Of this sum, he said €5.9bn was invested “right here in Germany. I don’t know how many people in Germany are investing that much. Perhaps Deutsche Bahn in their economic stimulus programme. But we have been doing this continuously for the twelfth year in a row – more than all our competitors and more than in the previous year. We have launched over 500 AI and data projects within the organisation, and our customers are benefitting from them”. 

Ups and downs

The divisions within the group all have their own successes to report, and face their own particular challenges. In Germany, for instance, there is a continuing strong focus on increasing customer numbers for the fibre-to-the-premises (FTTP) network, which passed 12.6 million homes by the end of the year.
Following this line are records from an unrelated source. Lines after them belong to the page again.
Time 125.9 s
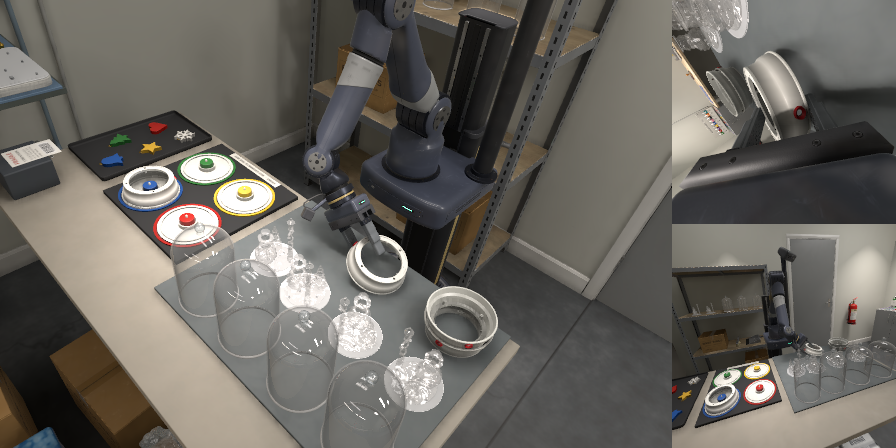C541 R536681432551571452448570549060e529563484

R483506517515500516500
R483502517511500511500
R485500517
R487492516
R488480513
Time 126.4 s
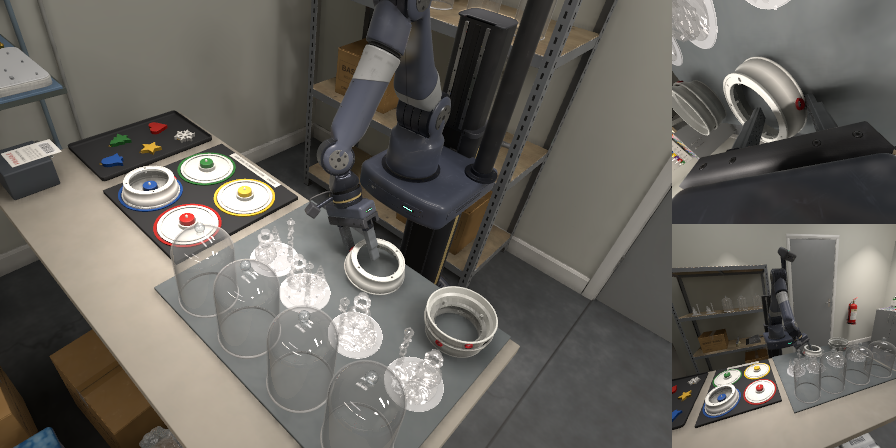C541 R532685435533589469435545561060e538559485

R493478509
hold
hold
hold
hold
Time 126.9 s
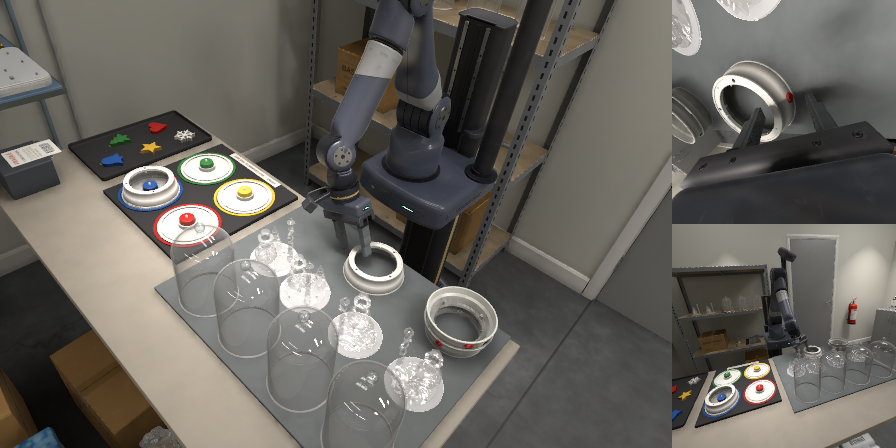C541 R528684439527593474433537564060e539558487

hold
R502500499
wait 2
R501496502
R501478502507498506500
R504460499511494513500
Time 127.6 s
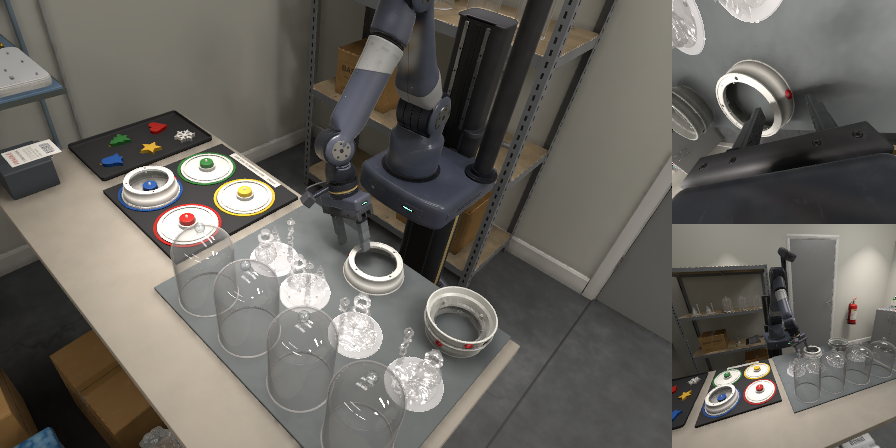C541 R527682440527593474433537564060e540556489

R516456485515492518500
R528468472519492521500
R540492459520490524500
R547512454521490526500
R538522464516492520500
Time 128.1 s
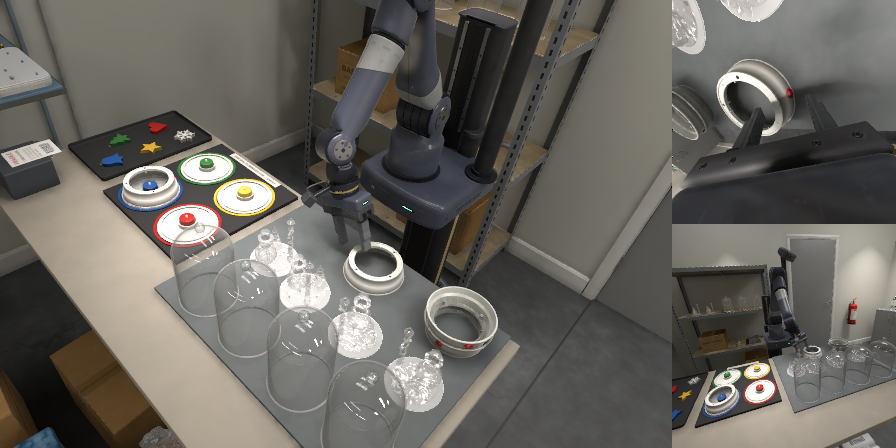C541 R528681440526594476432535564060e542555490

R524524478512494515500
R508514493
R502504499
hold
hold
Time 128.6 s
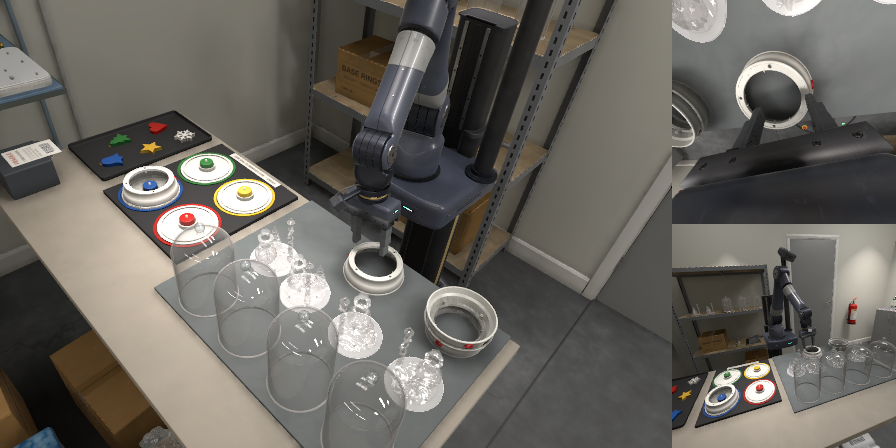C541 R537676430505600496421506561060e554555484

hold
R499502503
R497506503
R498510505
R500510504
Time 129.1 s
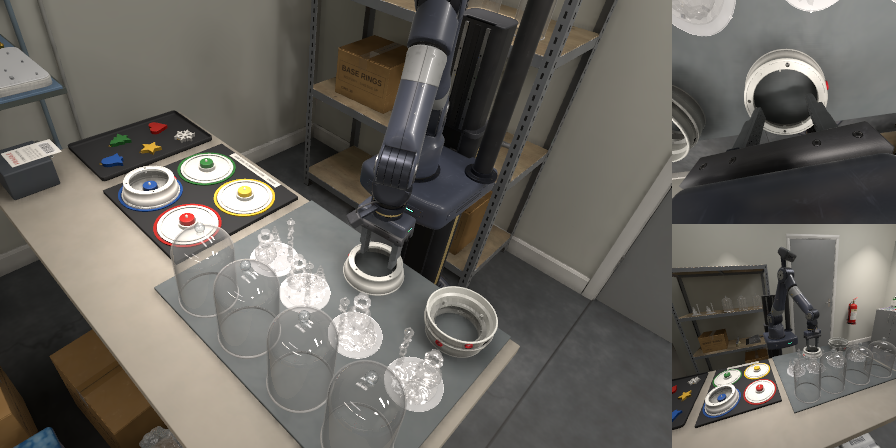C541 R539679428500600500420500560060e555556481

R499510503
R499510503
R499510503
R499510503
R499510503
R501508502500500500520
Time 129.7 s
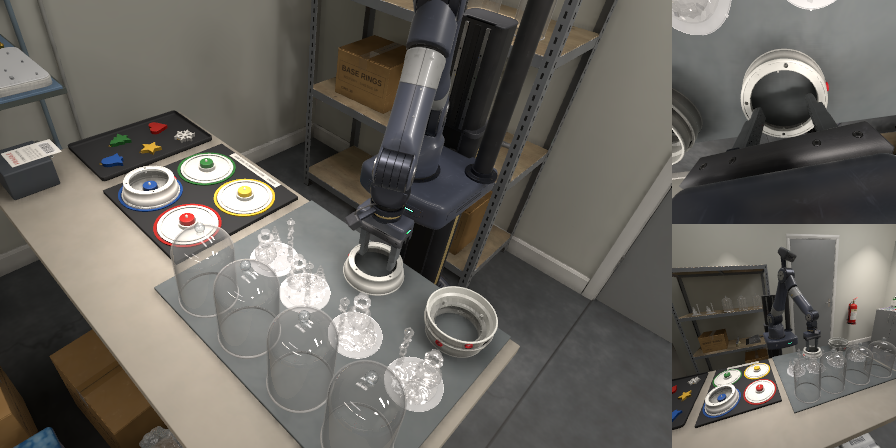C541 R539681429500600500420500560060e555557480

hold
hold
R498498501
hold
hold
Some 584,000 households became active users in 2025, taking the total client base to over 2 million.

According to Diehl, who took over as CEO of Telekom Deutschland from current T-Mobile US CEO Srini Gopalan last year, the German business is on track to reach its target of accelerating fibre adoption to a run-rate of 1 million new customers in 2027. He noted that the penetration rate would then stand at 20%. 

Germany did see a slight dip in revenue, however, which DT blamed on lower terminal equipment revenues: Total revenue decreased by 0.4% to €25.6bn.
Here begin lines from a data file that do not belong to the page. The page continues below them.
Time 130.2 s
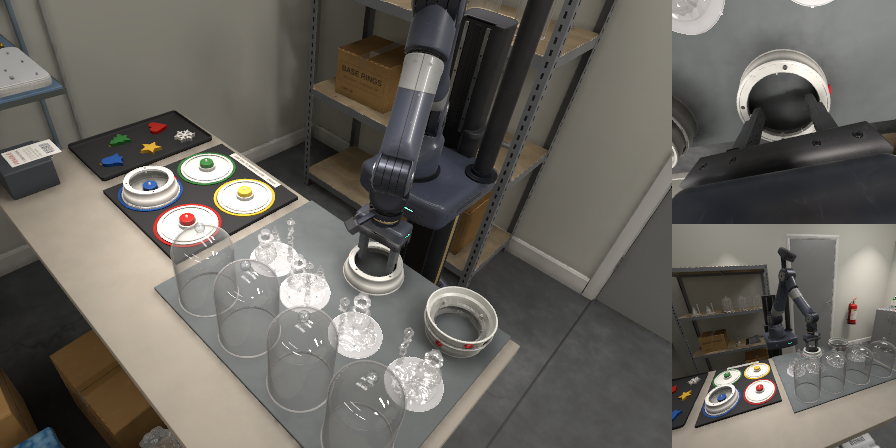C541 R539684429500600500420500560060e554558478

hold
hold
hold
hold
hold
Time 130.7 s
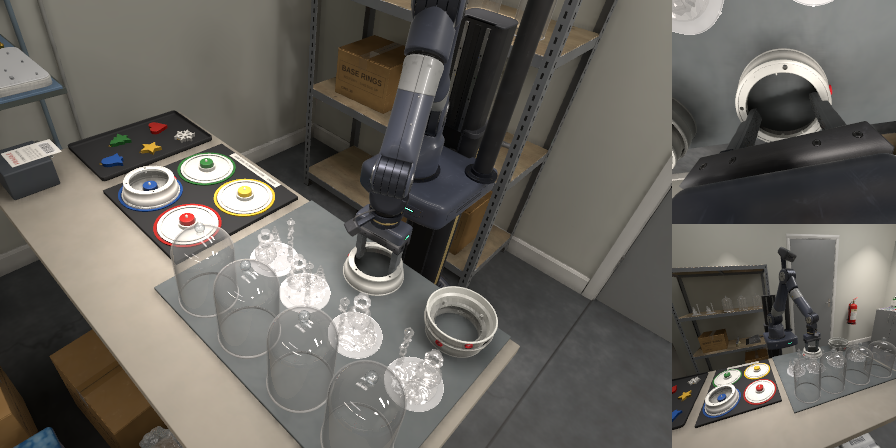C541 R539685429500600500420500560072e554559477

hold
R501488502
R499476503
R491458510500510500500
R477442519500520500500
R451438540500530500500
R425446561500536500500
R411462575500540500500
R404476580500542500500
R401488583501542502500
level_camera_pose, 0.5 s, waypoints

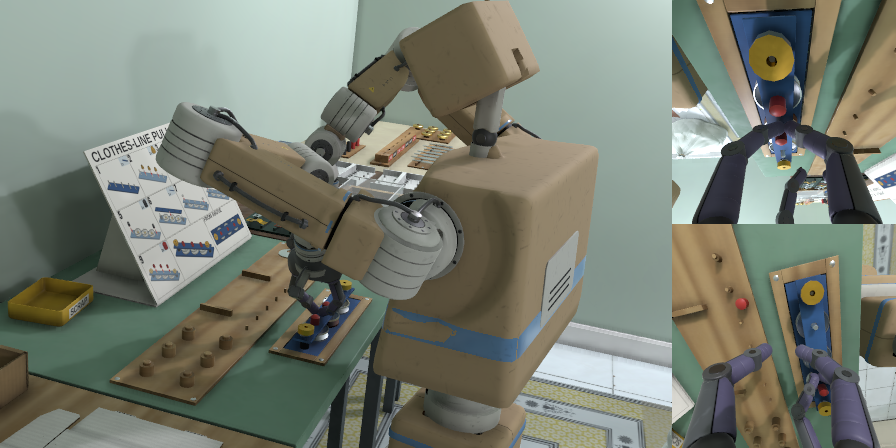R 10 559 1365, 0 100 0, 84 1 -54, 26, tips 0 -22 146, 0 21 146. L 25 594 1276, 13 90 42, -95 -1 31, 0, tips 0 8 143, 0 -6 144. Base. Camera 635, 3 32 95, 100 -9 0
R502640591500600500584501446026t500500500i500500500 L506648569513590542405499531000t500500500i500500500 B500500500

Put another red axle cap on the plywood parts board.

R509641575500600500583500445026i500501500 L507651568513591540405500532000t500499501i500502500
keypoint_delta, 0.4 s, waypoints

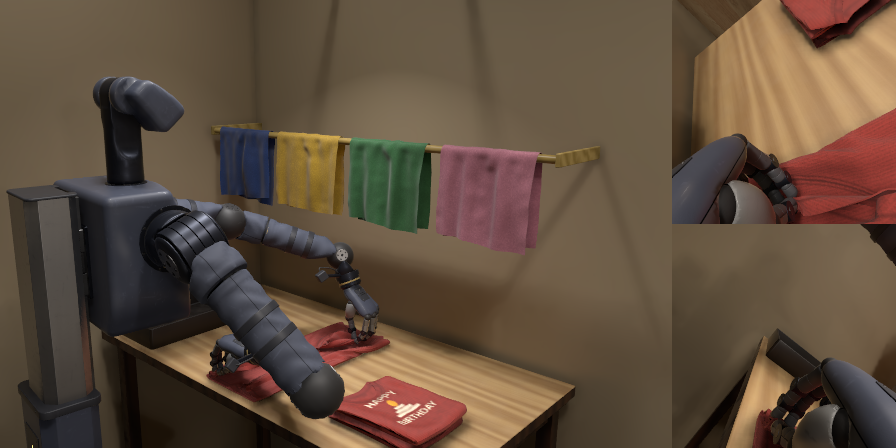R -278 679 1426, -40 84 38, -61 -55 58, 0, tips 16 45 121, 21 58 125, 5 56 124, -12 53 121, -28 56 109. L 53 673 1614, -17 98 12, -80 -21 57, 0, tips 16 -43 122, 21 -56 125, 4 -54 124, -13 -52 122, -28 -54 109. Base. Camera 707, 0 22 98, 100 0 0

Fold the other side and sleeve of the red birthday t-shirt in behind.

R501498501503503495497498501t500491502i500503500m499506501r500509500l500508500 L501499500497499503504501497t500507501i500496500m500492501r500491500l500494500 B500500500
Over in the US, T-Mobile published its 2025 financials earlier in February and has maintained its traditional strong performance under Gopalan. Service revenues grew by 7.8% in 2025 to $71.3bn and adjusted EBITDAaL rose by 6.8% to $33bn.

In Europe, DT said the national companies “closed out the year with extremely good financial performance indicators”. Adjusted EBITDAaL increased by 5.4% in organic terms to €4.7bn. “This segment has now posted eight successive years of year-on-year earnings growth per quarter,” DT added.

The formerly troubled enterprise unit T-Systems has also developed well, with a 2.5% increase in revenue to €4.1bn. Adjusted EBITDAaL grew by a healthy 15.7% to €427m. 

Germany and Europe continue to complain about the European Union’s regulatory stance meanwhile. Notably, DT has expressed less-than-favourable views about the proposals contained within the new Digital Networks Act.

Leroy, DT’s head of Europe, reiterated that “we are very disappointed with the DNA in Europe”, with the exception of clauses relating to spectrum, which includes elements around the longer duration of mobile spectrum licences and making licences renewable by default, and a unified, pan-EU approach to satellite services spectrum authorisation. 

“But all other points really do not lead the way for the telecom sector,” she added. 

Looking ahead, the overall group remains optimistic for the coming year. Adjusted EBITDAaL is anticipated to increase to around €47.4bn, and free cash flow after leases to around €19.8bn. “This guidance places the group clearly on track to achieve the ambition levels it presented at the 2024 Capital Markets Day,” DT added.